第73章

儀器運行的聲音和老人無意識的呢喃混在一起,時不時有護士的交頭接耳與醫生的細心叮囑。

即便不在病房裏, 站在窗口附近, 方飲都能聞到一股消毒水和空氣清新劑混在一起的氣息。

此刻這味道和香煙混在一起, 暫時被香煙壓住了。有護士及時過來制止白逸南的行為, 白逸南把煙頭擰滅, 看向方飲道:“好嗎?”

方飲整個人一動不動,忽然覺得諷刺。

有人可以多年如一日地做好自己,磨煉出的棱角不是指向外界的劍與矛,是疾風驟雨時的避風港。

也有人可以因為一次不順心,推翻以往所受的好意,甚至由于落差感,而對人産生更強烈的憤怒。

他忽視過前者,幫助過後者, 不但沒好報,還被後者記恨了。

他問:“我拒絕你導致你被別人取笑了, 這賬要算在我頭上?別人要是想找碴, 不管我接不接過那碗馄饨,總歸能找到理由。”

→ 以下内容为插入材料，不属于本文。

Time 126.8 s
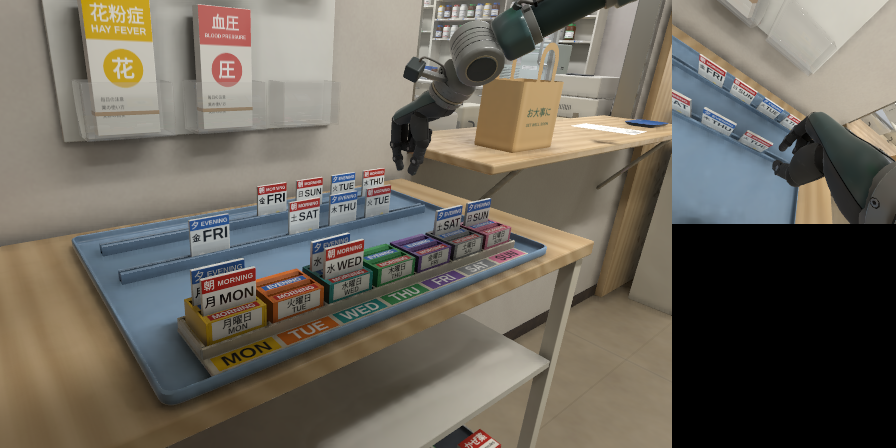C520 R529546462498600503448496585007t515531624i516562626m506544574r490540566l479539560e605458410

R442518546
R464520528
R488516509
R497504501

“不接能罵你自作多情,接了能罵你狗腿拍馬屁。”他道,“你總歸會遭人讨厭。”

白逸南不打算和方飲在這裏打辯論賽, 轉身要走:“你如果沒別的事情的話, 我先回公司把積壓的文件處理掉,等會你媽請客吃飯,我晚上沒空加班。”

方飲暗罵了句髒話, 說:“等等!”

白逸南道:“你這心不甘情不願的,讓你吃馄饨,你還不樂意。更惦記潔廁靈?不會再有潔廁靈了,因為那件事差點發展得不可收拾,我被我爸批評了好久。”

方飲反駁:“請我和逼我是兩碼事。”

“我當然是在請你啊。”白逸南一臉自然,“随你來不來,不來的話我正好去把工作解決了,輕輕松松去你媽的應酬局。”

說得風輕雲淡,卻讓方飲聽得咬牙切齒。

方飲這樣的出身若沒意外,夠他張揚肆意一輩子,之前沒養成欺負別人的陋習算是好的,現在和方母斷了關系,性格變得愈加收斂理智,但也不可能讓人欺負。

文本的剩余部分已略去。